Monday, August 15, 2011

Bachmann Unmasked

Just reading what Michele Bachmann is like doesn't tell the complete story. Neither does just listening to her. To understand her appeal, you have to watch her as she responds to questions, because then you will realize that not only doesn't she answer the questions, she smirks and smiles her way through the interview. Just like George W. Bush did. He became president. So could she.

In the interview that I watched on television, she gave the same evasive answer to a question three times as the interviewer tried and tried again to get her to answer the question directly. When the interviewer gave up and moved on, she did the same thing to all of his following questions. To someone who wanted to know what she thought on the topics she was being questioned about, it would be a frustrating experience. She just wouldn't say. But to all the fundamentalists who already know what she believes, it didn't matter that she didn't answer. They know that the answer to every question can be found in the Bible, and that Bachmann reads the Bible the same way they do.

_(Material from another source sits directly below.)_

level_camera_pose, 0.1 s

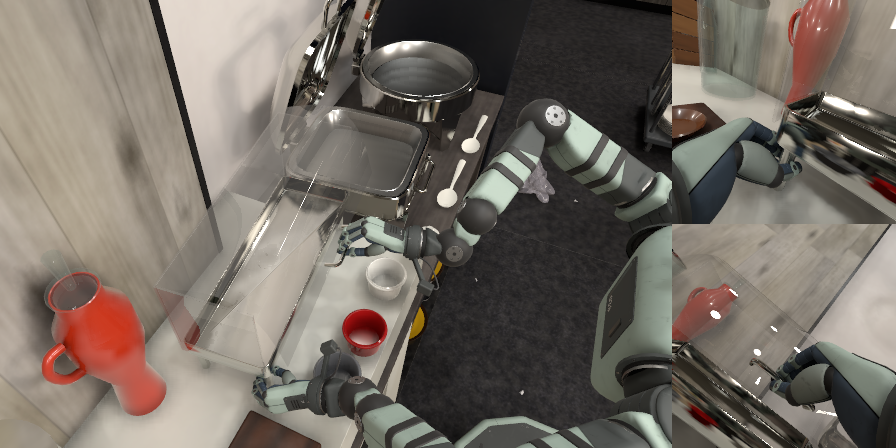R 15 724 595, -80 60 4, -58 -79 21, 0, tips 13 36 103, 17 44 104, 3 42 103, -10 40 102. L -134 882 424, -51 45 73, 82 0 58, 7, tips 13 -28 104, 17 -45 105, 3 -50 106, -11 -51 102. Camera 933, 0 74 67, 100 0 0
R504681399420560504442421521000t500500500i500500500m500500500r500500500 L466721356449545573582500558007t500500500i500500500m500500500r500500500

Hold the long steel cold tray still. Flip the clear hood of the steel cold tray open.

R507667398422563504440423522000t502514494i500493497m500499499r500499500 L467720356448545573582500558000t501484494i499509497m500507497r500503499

Bachman's approach was exactly the approach Bush used when he was running, right down to the smirks and smiles that signaled to his supporters that he and they really didn't care what the reporter asked or what the non-fundamentalist public wanted to know. Bush knew that the only people who mattered were fundamentalists, and that everyone else was ungodly and doomed anyway. The reporter was doing the devil's work, trying to bring Bush down and lead the people away from the Truth, so it was OK to lie to the reporter and evade his unholy questions.

Bush thought it was perfectly all-right to lie about Saddam Hussein and non-existent weapons of mass destruction because, in the big picture, heathens were undeserving of his respect – they didn't subscribe to his world view. Bachmann was doing a perfect imitation of Bush when she wouldn't explain her previous statements about homosexuals and about her Christian obligation to be submissive to her husband. She knew what she had said on other occasions, she knew that her fundamentalist voting base agreed with her, and she didn't give a damn whether her contradictory statements made sense to some humanistic secular reporter or not.

I remember people dismissing Bush as an unelectable former drunk who did poorly in school and evaded his military obligation, failing his way through life on his family's fortunes. But all that was just human frailty to his supporters, unimportant to them once he told them he had been born again. He said he listened to a higher father, and they knew he was talking their language. Bachmann is doing the same thing.

Will the Republicans nationwide elect Bachmann, having seen the mess Bush made of the government and the country? Of course they will! The reward they seek isn't of this world, so they don't care whether she'll screw it up or not. She knows the Way, so they'll vote for her, unless some other candidate demonstrates that he or she is even more zealous than she is. I suspect that is what the other Republican candidates will set about trying to do as the primary and caucus season progresses. The issue is no longer whether there should be a separation of Church and State. State no longer even matters.